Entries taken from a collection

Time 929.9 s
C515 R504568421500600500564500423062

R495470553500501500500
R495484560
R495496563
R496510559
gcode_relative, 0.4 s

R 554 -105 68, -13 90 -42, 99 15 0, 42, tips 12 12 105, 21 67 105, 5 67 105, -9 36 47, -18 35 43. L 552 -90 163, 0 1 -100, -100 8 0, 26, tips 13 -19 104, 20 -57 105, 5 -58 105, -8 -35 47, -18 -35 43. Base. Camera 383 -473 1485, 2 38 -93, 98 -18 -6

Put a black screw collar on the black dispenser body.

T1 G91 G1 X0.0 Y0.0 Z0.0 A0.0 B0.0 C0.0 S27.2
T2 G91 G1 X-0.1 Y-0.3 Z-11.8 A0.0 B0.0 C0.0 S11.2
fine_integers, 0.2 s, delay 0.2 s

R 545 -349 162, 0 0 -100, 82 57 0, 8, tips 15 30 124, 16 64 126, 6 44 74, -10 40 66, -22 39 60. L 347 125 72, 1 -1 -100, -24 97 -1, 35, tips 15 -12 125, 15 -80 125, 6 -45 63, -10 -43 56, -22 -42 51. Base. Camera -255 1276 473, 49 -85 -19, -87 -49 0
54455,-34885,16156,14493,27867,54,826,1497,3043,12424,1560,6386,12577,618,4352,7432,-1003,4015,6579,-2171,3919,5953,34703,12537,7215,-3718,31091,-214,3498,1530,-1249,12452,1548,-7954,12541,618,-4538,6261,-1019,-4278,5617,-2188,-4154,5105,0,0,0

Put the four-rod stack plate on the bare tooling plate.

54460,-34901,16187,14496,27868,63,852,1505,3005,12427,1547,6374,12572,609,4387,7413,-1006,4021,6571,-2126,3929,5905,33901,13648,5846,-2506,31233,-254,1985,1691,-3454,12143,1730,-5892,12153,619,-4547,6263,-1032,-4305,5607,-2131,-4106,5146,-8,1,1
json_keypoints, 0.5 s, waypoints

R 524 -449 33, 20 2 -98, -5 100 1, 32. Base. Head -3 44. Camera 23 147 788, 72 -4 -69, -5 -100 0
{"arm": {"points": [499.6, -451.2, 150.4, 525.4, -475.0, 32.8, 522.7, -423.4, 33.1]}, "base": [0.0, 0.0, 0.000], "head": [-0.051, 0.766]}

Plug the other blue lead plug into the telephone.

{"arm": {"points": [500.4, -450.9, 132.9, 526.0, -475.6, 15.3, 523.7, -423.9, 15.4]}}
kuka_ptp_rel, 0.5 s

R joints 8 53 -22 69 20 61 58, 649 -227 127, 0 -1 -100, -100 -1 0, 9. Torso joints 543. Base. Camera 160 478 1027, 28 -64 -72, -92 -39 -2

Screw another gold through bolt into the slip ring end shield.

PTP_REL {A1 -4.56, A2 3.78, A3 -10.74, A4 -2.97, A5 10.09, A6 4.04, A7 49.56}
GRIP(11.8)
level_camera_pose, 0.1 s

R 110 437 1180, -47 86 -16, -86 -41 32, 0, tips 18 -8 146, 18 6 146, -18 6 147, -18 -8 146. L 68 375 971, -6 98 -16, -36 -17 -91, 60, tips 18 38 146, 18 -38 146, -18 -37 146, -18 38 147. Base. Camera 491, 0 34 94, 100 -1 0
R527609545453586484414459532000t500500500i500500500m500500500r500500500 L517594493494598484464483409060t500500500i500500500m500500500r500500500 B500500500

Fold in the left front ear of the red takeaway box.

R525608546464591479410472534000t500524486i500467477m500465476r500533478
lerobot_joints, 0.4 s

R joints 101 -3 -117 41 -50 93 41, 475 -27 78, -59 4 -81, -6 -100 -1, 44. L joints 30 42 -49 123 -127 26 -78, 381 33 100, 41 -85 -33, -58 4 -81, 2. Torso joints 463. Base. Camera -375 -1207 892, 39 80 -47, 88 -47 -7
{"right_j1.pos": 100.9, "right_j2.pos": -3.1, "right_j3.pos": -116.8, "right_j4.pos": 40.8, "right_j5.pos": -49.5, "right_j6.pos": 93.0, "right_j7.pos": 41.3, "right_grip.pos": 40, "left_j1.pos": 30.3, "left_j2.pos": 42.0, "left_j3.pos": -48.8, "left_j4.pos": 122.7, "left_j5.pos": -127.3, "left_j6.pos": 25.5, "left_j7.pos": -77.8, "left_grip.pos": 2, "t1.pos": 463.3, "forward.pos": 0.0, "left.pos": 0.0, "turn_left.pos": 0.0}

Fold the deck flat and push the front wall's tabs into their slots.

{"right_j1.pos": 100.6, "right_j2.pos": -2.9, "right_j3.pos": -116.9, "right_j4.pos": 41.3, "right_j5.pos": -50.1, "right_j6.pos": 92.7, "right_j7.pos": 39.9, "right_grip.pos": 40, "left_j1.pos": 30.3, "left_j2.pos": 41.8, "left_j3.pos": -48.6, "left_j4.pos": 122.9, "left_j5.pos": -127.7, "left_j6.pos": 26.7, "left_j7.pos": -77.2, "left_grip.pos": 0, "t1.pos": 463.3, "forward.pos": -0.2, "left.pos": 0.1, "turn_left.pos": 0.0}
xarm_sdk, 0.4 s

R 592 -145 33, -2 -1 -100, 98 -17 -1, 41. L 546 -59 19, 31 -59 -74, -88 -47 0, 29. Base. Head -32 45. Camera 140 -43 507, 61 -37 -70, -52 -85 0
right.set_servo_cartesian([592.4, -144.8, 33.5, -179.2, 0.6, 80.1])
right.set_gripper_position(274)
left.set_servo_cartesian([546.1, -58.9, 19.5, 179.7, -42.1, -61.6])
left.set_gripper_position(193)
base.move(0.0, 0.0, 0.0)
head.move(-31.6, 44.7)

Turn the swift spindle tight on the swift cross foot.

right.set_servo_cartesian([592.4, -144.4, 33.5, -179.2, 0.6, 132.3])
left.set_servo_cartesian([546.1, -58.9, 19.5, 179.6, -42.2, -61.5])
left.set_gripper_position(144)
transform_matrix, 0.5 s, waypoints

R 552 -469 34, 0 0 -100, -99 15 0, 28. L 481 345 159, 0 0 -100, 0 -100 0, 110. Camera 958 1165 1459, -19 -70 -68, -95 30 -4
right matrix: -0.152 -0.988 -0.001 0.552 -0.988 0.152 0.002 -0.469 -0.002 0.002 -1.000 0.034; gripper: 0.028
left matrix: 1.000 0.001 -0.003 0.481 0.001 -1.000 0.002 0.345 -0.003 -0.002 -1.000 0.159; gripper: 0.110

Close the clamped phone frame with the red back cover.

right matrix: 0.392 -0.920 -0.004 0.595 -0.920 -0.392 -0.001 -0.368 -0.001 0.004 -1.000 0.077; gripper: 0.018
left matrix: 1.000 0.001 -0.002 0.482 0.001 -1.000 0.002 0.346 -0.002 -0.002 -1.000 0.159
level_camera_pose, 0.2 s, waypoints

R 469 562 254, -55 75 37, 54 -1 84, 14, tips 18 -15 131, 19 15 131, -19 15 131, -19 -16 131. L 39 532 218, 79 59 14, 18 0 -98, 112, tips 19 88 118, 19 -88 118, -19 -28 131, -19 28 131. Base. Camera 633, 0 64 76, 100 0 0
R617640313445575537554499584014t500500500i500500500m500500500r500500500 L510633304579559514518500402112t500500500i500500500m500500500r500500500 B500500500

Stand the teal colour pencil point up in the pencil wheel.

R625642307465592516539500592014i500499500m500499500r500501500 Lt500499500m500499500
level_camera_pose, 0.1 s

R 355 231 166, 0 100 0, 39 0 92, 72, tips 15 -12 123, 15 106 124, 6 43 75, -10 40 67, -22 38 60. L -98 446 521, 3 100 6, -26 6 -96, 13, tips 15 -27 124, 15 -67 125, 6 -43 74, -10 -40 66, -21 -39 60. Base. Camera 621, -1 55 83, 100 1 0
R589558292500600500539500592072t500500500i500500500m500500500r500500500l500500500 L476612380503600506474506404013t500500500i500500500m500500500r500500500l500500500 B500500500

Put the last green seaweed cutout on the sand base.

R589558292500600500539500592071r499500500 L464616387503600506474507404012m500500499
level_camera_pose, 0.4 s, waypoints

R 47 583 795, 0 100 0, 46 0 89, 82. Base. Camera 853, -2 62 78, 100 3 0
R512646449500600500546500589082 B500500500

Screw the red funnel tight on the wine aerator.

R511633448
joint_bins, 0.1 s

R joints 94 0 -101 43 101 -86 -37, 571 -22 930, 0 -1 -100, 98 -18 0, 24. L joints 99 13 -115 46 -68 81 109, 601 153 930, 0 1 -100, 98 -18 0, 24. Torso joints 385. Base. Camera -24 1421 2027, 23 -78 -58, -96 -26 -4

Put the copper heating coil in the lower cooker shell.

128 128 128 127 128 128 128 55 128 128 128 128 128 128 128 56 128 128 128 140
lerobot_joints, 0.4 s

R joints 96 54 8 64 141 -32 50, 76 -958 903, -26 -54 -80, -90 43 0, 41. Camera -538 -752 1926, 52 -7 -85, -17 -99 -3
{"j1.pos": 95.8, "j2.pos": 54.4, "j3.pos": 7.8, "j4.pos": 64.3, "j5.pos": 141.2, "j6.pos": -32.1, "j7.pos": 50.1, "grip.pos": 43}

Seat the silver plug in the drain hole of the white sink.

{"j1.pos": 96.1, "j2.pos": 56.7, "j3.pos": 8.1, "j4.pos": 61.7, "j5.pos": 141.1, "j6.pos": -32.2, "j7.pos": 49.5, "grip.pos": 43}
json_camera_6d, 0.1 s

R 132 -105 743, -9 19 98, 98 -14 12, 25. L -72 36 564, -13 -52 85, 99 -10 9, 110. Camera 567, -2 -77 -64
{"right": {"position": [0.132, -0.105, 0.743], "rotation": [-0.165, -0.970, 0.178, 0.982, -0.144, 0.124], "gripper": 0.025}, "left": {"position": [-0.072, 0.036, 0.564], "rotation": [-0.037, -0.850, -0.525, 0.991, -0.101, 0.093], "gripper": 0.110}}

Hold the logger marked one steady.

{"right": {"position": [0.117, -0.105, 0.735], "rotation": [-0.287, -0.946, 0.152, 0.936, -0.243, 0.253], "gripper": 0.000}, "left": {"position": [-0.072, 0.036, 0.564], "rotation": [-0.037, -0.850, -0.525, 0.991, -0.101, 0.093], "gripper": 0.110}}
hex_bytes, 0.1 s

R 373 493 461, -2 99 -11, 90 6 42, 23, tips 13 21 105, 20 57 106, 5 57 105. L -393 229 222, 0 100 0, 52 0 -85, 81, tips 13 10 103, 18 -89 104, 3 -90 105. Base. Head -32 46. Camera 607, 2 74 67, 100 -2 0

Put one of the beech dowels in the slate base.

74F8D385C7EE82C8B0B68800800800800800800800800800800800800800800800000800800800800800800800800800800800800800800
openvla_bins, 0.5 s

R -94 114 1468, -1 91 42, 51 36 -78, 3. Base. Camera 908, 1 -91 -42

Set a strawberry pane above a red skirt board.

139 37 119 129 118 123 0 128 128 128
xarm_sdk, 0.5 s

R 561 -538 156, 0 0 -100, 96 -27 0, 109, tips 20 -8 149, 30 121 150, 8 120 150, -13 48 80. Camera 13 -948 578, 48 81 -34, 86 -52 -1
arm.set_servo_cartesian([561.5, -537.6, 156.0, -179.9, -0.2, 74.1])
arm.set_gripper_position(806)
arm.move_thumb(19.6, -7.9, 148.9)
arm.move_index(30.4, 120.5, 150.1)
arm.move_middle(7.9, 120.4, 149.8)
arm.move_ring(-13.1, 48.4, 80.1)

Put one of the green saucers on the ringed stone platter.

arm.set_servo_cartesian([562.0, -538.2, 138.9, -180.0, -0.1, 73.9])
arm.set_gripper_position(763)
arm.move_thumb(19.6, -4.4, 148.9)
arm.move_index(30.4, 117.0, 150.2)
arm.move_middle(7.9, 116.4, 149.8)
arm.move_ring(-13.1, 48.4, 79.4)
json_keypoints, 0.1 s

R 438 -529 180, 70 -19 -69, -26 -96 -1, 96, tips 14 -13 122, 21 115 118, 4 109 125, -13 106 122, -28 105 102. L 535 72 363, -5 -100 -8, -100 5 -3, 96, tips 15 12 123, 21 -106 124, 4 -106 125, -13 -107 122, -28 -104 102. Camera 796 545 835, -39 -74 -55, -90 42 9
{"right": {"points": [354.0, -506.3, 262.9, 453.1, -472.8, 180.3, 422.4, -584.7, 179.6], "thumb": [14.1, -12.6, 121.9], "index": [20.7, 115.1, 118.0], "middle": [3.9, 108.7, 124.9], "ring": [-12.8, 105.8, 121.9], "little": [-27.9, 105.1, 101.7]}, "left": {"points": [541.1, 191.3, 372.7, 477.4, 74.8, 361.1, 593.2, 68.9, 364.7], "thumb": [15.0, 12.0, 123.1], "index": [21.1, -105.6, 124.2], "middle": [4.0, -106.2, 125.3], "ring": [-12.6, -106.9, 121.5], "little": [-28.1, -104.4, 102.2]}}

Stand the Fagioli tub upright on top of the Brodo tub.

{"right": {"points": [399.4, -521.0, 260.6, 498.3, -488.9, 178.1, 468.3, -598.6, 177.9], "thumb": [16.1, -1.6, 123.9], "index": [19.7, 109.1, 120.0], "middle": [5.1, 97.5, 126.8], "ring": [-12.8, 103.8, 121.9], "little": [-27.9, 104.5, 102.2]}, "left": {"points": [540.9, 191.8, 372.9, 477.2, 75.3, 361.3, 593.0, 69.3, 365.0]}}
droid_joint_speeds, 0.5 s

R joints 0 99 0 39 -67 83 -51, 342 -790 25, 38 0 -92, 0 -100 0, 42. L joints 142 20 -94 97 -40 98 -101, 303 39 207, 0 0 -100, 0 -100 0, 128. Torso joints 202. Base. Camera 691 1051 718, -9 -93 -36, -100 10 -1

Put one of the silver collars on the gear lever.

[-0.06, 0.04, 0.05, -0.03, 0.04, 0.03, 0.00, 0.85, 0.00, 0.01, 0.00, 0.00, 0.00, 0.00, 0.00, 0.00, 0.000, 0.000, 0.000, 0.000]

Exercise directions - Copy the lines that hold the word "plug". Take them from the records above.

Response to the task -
Plug the other blue lead plug into the telephone.
Seat the silver plug in the drain hole of the white sink.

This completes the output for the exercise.